Japan's ruling Liberal Democratic Party elected Fumio Kishida, a former foreign minister, as its next president on Wednesday, showing a preference for politics over public sentiment while assuring that the 64-year-old will be Japan's 100th prime minister.
Unlike past LDP leadership elections, in which party factions made the winner a foregone conclusion, Wednesday's was the most hotly contested in years. Kishida and Japan's Regulatory Reform Minister Taro Kono, who enjoyed higher support among the LDP's rank and file and also was a front-runner in public opinion polls, went to a runoff after none of the four candidates won a majority in the first round.
In the runoff, LDP members of the Diet, which is Japan's parliament, dominated the vote. Kishida beat Kono with 257 votes-249 from parliament members and eight from rank-and-file members-to 170.
Two female candidates, Sanae Takaichi, a former minister of internal affairs and communications, and Seiko Noda, the LDP's executive acting secretary-general, lost in the first round.
Since the LDP-led coalition holds a majority in both chambers of the parliament, Kishida's appointment as Japan's 100th prime minister is all but guaranteed on Monday during a special session of the legislature.
He will then lead the party through a lower house election that must be held no later than Nov 28. Recent polls suggest that the LDP, which has ruled Japan for most of the past 66 years, will win again.
After winning, Kishida invoked a sports image to call for party unity for future elections.

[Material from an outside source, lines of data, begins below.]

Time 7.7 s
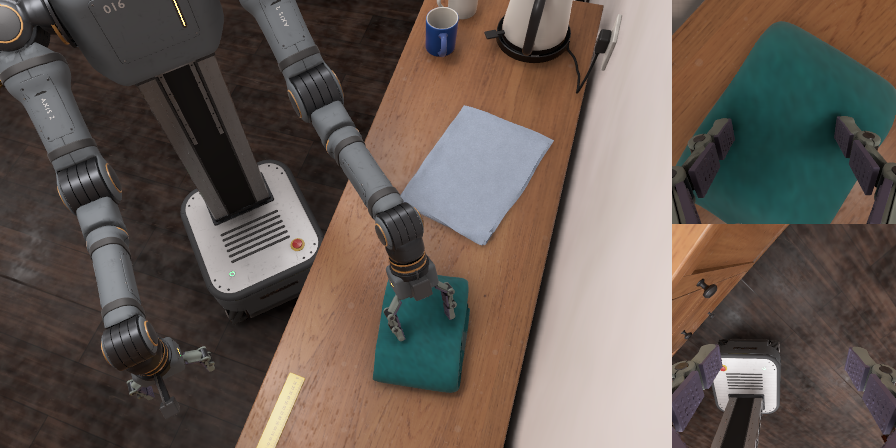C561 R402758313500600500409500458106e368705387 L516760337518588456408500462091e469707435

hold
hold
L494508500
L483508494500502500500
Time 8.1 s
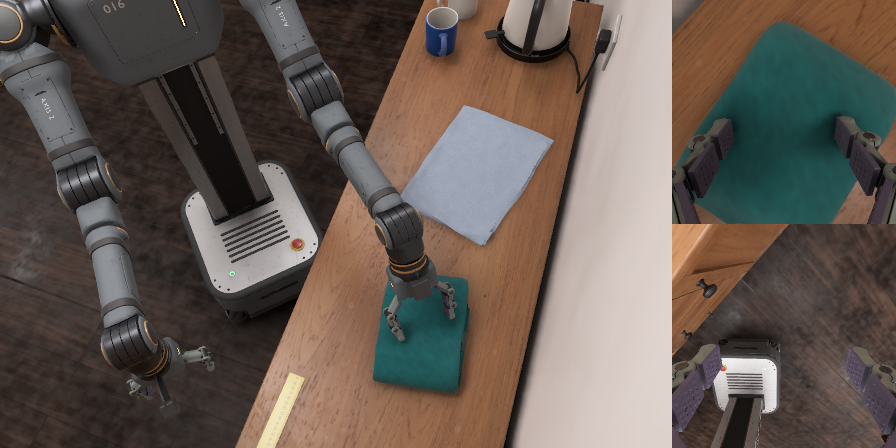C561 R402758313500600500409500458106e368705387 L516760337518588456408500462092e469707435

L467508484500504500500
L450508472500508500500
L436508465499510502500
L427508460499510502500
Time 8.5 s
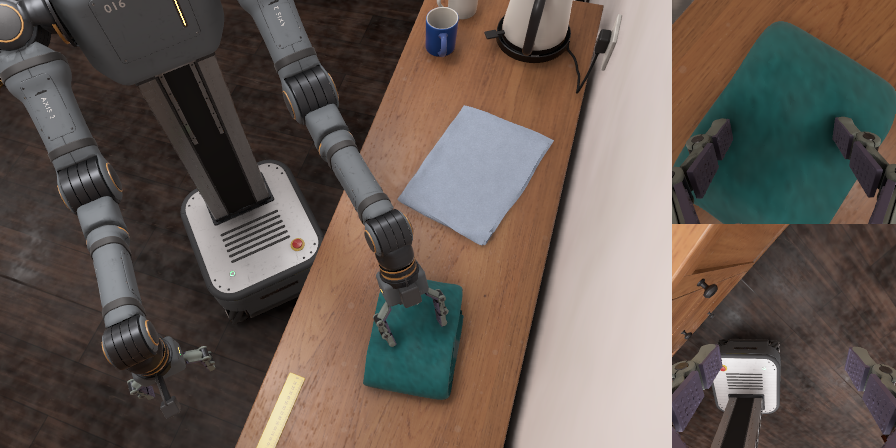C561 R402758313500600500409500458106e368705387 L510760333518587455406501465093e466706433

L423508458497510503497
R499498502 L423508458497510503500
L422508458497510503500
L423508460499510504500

"The presidential election is over.... All of us will play 'baseball' together to face the House of Representatives election and the House of Councilors election," Kishida said, adding that his administration will craft a multitrillion-yen stimulus package by the end of the year to mitigate the impact of the COVID-19 pandemic on the economy.
Commenting on Kishida's victory, Chinese Foreign Ministry spokeswoman Hua Chunying said: "We stand ready to work together with the new Japanese administration to stay committed to the principles and spirit established in the four political documents and deepen cooperation in all fields to ensure a healthy and sustained development of China-Japan relations."
Liu Qingbin, a professor at Yokohama National University's Institute of Advanced Sciences, said Kishida is more left-leaning on the economy as a moderate party stalwart.
According to Liu, Kishida's "new Japanese-style capitalism" is mainly about redistributing wealth more aggressively to narrow the gap between rich and poor.
"On foreign relations, Kishida represents those who rose to the top not by provocative policy prescriptions but through accumulation of support among party elders, which means he will more likely continue a steady approach among major powers," Liu said.